Ruth and Naomi Leave Moab, 1860, by Julius Schnorr von Carolsfeld (1794-1872).
What does a Biblical immigration policy look like? That’s the question I asked myself for years, well before I started writing the current series on immigration, which has now, remarkably, stretched to eighteen installments.
I began writing this series in September 2016, just a couple months before as the US presidential election that had featured immigration as a major issue. Democrat Hillary Clinton told voters, in effect, “you know that whole system of taxpayer subsidized mass immigration / migration / and refugee resettlement?, well, it’s great, it’s wonderful, we need to do more of it and the faster the better. And if you don’t agree with me, you’re irredeemably depolorable.”

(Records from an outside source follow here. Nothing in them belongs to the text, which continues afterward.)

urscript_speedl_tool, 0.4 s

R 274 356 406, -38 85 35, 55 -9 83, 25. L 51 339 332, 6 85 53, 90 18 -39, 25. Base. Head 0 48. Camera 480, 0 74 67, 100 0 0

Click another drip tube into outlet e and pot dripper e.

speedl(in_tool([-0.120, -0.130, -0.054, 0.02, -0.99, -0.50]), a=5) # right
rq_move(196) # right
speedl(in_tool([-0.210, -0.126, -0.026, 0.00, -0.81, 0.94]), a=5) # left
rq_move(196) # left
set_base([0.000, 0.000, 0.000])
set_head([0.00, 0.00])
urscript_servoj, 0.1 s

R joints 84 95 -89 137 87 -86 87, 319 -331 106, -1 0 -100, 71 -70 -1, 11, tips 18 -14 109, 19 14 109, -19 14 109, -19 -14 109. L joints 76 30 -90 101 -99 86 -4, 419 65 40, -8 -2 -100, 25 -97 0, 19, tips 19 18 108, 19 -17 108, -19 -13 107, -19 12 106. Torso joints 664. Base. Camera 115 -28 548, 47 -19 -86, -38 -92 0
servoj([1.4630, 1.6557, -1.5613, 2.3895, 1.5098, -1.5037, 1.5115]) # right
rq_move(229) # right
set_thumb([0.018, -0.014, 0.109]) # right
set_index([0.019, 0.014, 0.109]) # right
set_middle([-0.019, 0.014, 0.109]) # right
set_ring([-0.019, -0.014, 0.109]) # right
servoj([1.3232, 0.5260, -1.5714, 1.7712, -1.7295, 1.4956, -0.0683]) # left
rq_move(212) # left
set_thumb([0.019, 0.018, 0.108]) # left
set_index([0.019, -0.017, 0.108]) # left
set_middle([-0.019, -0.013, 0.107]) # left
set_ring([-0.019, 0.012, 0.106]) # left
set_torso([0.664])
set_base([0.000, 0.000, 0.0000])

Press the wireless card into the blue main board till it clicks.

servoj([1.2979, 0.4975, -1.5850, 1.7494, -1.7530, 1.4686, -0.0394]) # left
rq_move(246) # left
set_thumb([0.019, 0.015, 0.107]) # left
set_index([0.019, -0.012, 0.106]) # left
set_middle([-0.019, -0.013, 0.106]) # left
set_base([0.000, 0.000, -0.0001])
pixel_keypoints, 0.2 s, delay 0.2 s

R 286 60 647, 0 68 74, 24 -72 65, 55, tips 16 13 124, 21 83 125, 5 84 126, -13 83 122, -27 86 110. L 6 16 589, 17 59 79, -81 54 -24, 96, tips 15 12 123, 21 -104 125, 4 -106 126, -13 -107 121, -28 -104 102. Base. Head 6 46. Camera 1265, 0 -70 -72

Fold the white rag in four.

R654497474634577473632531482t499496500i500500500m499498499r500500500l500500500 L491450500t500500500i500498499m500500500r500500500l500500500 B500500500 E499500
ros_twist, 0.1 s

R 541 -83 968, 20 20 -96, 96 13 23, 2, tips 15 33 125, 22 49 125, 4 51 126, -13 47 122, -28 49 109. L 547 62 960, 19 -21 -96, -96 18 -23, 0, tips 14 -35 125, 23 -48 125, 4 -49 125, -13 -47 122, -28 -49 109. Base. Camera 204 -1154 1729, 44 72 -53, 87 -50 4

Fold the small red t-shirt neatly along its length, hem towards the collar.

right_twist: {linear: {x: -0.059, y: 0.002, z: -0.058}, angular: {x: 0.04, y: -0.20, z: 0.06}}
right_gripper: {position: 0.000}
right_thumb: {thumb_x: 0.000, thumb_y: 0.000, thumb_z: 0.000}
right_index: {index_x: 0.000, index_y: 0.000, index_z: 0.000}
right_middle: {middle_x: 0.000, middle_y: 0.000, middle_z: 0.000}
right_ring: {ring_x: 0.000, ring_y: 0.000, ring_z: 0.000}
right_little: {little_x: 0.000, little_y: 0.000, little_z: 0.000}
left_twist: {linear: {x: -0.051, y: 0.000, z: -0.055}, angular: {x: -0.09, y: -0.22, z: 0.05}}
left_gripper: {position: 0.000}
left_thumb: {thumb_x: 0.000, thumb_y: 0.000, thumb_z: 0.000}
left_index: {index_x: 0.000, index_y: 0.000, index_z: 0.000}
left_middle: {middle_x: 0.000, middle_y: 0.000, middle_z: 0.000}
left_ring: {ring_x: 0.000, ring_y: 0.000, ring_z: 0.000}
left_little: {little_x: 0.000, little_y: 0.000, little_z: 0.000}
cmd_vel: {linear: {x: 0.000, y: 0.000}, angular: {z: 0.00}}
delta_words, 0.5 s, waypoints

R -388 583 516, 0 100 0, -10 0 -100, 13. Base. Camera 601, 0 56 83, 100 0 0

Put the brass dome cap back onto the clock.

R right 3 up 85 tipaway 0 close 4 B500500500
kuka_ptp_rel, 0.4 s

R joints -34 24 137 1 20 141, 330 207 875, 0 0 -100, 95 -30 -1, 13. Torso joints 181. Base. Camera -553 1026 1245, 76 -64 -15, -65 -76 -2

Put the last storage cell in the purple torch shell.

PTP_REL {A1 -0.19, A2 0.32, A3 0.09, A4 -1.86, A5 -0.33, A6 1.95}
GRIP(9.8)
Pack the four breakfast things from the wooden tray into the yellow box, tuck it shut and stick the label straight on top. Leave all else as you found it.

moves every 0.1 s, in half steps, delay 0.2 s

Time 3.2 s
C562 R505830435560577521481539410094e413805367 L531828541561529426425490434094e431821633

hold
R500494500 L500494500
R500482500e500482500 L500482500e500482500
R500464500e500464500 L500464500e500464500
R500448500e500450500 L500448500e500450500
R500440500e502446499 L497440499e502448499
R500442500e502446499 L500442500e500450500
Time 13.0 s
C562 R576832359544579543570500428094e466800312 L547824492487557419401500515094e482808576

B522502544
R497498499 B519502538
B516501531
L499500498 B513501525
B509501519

Donald Trump, on the other hand, stated that the interests of the American people should be considered first when formulating immigration policy. This is the sort of talk that, on the surface, would seem about as non-controversial as declaring the sun rises in the east, but it sent much of the intellectual, media, and political elite into a paroxysm of outrage.
Much to the shock and chagrin of the movers and shakers, and to the delight of the depolorables, Trump won. In large part, his victory can be attributed to the perceptions by ordinary Americans that he actually took their concerns about immigration policy seriously, rather than unctuously lecture them about how they have a moral obligation to underwrite the costs of mass welfare-based immigration – regardless of how heavy the burden – and then denounce them as hate filled xenophobes for raising even the mildest objection to this arrangement.